​Ibtissame Lachgar condamnée à deux ans et demi de prison ferme : le féminisme radicale au banc des accusés


Rédigé par La rédaction le Jeudi 4 Septembre 2025



Le tribunal de première instance de Rabat a rendu son verdict le mercredi 3 septembre 2025 : 30 mois de prison ferme assortis d’une amende de 50 000 dirhams à l’encontre d’Ibtissame « Betty » Lachgar, connue pour son engagement radical en faveur des libertés individuelles et de la laïcité. Le motif ? Une publication jugée blasphématoire, où elle arbore un t‑shirt portant l’inscription provocatrice « Allah is lesbian » 

Lachgar, 50 ans, fondatrice du Mouvement alternatif pour les libertés individuelles (MALI), avait publié cette image fin juillet sur X (anciennement Twitter), accompagnée d’un texte dénonçant « toutes les religions… comme idéologies phallocrates, misogyne et fasciste » . Rien que cela !

Elle s’est défendue en répétant que l’intention n’était pas d’insulter l’islam mais de critiquer une domination patriarcale globale ; son t‑shirt, selon elle, avait été conçu à Londres, bien avant cette affaire.

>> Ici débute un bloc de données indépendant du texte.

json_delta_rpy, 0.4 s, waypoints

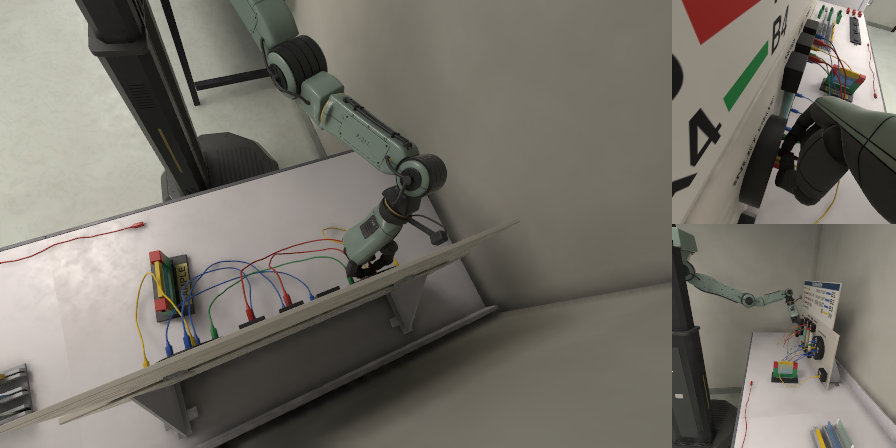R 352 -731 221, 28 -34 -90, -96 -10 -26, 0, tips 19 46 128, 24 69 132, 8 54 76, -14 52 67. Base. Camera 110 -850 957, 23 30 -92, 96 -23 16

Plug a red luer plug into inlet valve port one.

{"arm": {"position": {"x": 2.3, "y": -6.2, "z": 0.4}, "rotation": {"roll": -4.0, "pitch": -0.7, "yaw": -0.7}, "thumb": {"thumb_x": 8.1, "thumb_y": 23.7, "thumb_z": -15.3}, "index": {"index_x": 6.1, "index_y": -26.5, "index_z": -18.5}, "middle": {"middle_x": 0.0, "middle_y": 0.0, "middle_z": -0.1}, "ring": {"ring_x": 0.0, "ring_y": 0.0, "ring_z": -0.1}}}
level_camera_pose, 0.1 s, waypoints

Cette condamnation, alors que Lachgar est atteinte d’un cancer nécessitant une intervention chirurgicale urgente a provoqué une certaine émotion. La défense avait formellement requis la libération provisoire pour raisons médicales, sans succès : la justice a refusé cette demande, malgré les arguments en faveur d’une attention médicale prioritaire 

L’Association marocaine des droits humains a parlé d’un verdict « injuste » qui cible la liberté d’opinion et d’expression, et a annoncé son intention d’interjeter appel 

Et comme on pouvait s'y attendre, son cas provoque une onde de protestation internationale, de Madrid à Barcelone, contre ce qu’on perçoit comme une restriction grave des marges de débat, sur un terrain où l’homosexualité reste pénalisée au Maroc .

Ce procès soulève un paradoxe entre loi et conscience. Maroc, pays à majorité musulmane, dispose d’un code pénal qui protège officiellement la religion de toute offense. L’article 267‑5 prévoit jusqu’à cinq ans de prison et des amendes jusqu’à 500 000 dirhams si les propos jugés offensants sont diffusés « par voie électronique » 

Mais dès lors que ce t‑shirt ou ce slogan pousse la provocation jusqu’à choquer, la question devient : est-ce blasphème pour tous, ou expression provocatrice d’un féminisme radical ?

Ibtissame Lachgar incarne cette tension. Athée, féministe radicale, cofondatrice du MALI (créé en 2009 avec Zineb El Rhazoui), elle lutte pour la liberté sexuelle, l’avortement, la dépénalisation du rapport hors mariage, et l’instauration d’un État laïque 

Son parcours est truffé d’actions symboliques : pique-nique durant le ramadan, kiss-in public… Autant de gestes qui, pour certains, frôlent l’« insolite provocateur et inutile », et pour d’autres tres minoritaires dans la société, sont de puissants signaux démocratiques.

Dans cette affaire, la justice applique le texte à la lettre ; les droits humains y voient la main du religieux ou du politique se substituer à la nuance démocratique.

Une certaine franche de la société reste partagés entre la nécessité de respecter à la lettre la religion des Marocains, et celle de défendre la liberté de critique et de conscience.

​Et maintenant ?

Ce dossier offre un beau terrain de réflexion. Si la liberté peut choquer, jusqu’où peut-on l’étirer ? Et quelle société désire-t-on — une où on peut critiquer le sacré pour ouvrir un débat, ou une où toute insulte à la religion cristallise la logique du pouvoir ? 

Cette histoire nous pousse à interroger notre propre idée de la liberté. Et elle est loin d’être terminée. L’appel est annoncé. L’histoire garde une porte ouverte : celle de la possible résilience. Peut-être qu’au-delà des cris, un vrai débat en sortira, et que les fragments cassés du discours retrouveront un jour une forme d’équilibre.